AI thus will make conflicts more intense and
unpredictable. The attack surface of digital networked societies will be
too vast for human operators to defend manually. Lethal autonomous
weapons systems that select and engage targets will reduce the
capability of timely human intervention. While we may strive to have a
human “in the loop” or “on the loop,” the incentives for preemption and
premature escalation will be strong. Crisis management will become more
difficult.
These risks ought to encourage governments to develop
consultations and arms-control agreements; but it is not yet clear what
arms control for AI would look like. Unlike nuclear and conventional
weapons – which are large, visible, clunky, and countable – swarms of
AI-enabled drones or torpedoes are harder to verify, and the algorithms
that guide them are even more elusive.
It will be difficult to
constrain the development of AI capabilities generally, given the
importance and ubiquity of the technology for civilian use. Nonetheless,
it may still be possible to do something about military targeting
capabilities. The US already distinguishes between AI-enabled weapons
and autonomous AI weapons. The first are more precise and lethal but
still under human control; the latter can make lethal decisions without
human operators. The US says it will not possess the second type.
Moreover,
the United Nations has been studying the issue of a new international
treaty to ban such weapons. But will all countries agree? How will
compliance be verified? Given the learning capability of generative AI,
will weapons evolve in ways that evade restraints? In any event, efforts
to moderate the drive toward automaticity will be important. And, of
course, automaticity should not be allowed anywhere near nuclear-weapons
systems.
THE LEADERSHIP LAG
For all the lucidity and wisdom
in this well-written book, I wish the authors had taken us further in
suggesting solutions to the problems of how humans can control AI both
at home and abroad. They point out that AI is brittle because it lacks
self-awareness. It is not sentient and does not know what it doesn’t
know. For all its brilliance in surpassing humans in some endeavors, it
cannot identify and avoid blunders that would be obvious to any child.

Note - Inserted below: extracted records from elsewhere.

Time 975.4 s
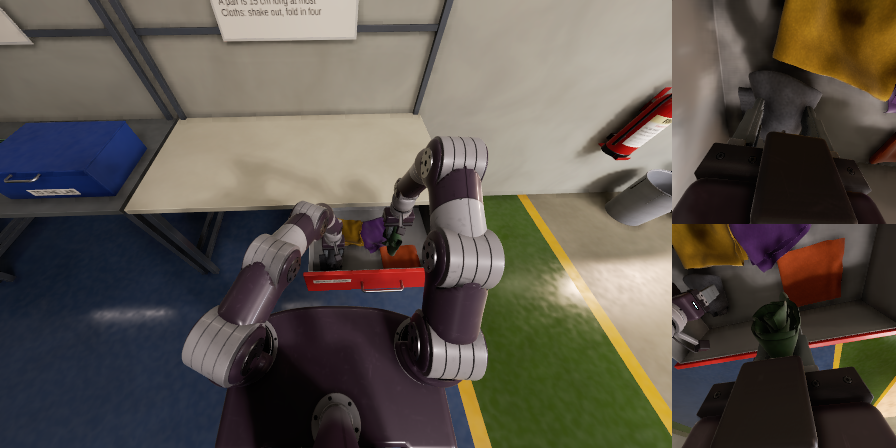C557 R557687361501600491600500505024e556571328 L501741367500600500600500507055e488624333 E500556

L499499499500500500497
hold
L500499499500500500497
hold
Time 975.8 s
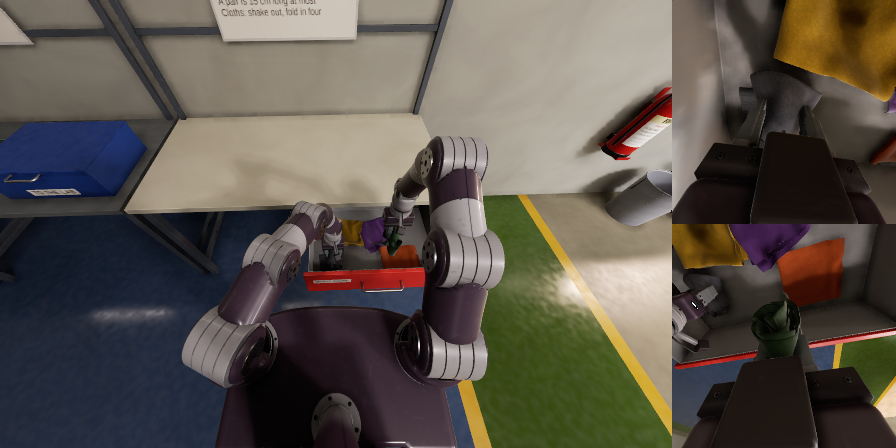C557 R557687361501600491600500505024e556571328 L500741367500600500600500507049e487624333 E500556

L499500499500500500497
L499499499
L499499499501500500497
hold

The Nobel laureate novelist Kazuo Ishiguro dramatizes this brilliantly
in his novel Klara and the Sun.
Kissinger, Schmidt, and
Huttenlocher note that AI’s inability to check otherwise clear errors on
its own underscores the importance of developing testing that allows
humans to identify limits, review proposed courses of action, and build
resilience into systems in case of AI failure. Societies should permit
AI to be employed in systems only after its creators demonstrate its
reliability through testing processes. “Developing professional
certification, compliance monitoring, and oversight programs for AI –
and the auditing expertise their execution will require – will be a
crucial societal project,” the authors write.
The authors
conclude with a proposal for a national commission comprising respected
figures from the highest levels of government, business, and academia.
It would have the dual function of ensuring that the country remains
intellectually and strategically competitive in AI, while also raising
global awareness of the technology’s cultural implications. Wise words,
but I wish they had told us more about how to achieve these important
objectives. In the meantime, they have produced a wonderfully readable
introduction to issues that will be critical to humanity’s future and
will force us to reconsider the nature of humanity itself.